Here is another approach:
Suppose $f$ is convex, $x \neq y$, and $R(x,y) = {f(x)-f(y) \over x-y }$ (see https://en.wikipedia.org/wiki/Convex_function#Properties) .
It is straightforward to show that if $ x<y<z$, then
$R(x,y) \le R(y,z)$. This can be seen graphically by noticing that the slopes of the secants joining points on the graph of $f$ at $x,y,z$ are non decreasing.

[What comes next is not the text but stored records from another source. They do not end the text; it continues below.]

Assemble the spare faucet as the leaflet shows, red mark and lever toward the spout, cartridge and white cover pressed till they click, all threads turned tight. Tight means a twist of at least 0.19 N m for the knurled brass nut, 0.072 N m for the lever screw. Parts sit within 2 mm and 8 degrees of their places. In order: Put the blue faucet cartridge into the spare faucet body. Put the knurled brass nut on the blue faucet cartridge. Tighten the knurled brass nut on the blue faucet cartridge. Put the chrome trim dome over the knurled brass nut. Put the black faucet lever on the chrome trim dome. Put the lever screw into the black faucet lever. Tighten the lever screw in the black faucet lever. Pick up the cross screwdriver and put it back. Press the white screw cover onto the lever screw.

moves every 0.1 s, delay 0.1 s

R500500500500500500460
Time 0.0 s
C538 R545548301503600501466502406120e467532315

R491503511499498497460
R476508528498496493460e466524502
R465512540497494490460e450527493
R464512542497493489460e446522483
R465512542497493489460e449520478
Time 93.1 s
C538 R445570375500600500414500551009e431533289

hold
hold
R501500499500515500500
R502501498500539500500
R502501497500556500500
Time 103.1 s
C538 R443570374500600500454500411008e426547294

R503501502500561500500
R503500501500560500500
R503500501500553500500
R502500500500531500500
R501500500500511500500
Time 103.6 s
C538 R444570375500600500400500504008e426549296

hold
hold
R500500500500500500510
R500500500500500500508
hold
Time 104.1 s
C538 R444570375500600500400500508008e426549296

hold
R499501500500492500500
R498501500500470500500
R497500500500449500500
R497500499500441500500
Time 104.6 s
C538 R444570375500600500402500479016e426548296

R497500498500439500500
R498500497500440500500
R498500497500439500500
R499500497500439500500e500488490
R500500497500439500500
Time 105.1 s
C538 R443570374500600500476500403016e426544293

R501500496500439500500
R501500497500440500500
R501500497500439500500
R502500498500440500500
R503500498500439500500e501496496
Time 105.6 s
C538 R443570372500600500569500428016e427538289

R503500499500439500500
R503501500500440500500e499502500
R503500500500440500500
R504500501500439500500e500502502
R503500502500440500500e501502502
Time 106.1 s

Pick $x_0$, then the above shows that
$c_- = \limsup_{h \uparrow 0}R(x_0,x_0+h) \le \liminf_{h \downarrow 0}R(x_0,x_0+h) = c_+$.
Choose $c_0 \in [c_-,c_+]$, then
if $x>x_0$ we have $R(x,x_0) \ge c_0$ and if $x<x_0$ we have
$R(x,x_0) \le c_0$. Combining shows that
$f(x) \ge f(x_0) + c(x-x_0)$ for all $x$.
For the other direction, suppose $\lambda \in (0,1)$ and
$x_0 = (1-\lambda) x_1 + \lambda x_2$. Let $c_0$ be the constant $c(x_0)$, then we have
$f(x_1)-f(x_0) \ge c_0(x_1-x_0)$ and $f(x_2)-f(x_0) \ge c_0(x_2-x_0)$.
Hence $(1-\lambda) (f(x_1)-f(x_0)) + \lambda (f(x_2)-f(x_0)) \ge (1-\lambda )c_0(x_1-x_0) + \lambda c_0(x_2-x_0)$ which reduces to
$(1-\lambda) f(x_1) + \lambda f(x_2) \ge f(x_0)$.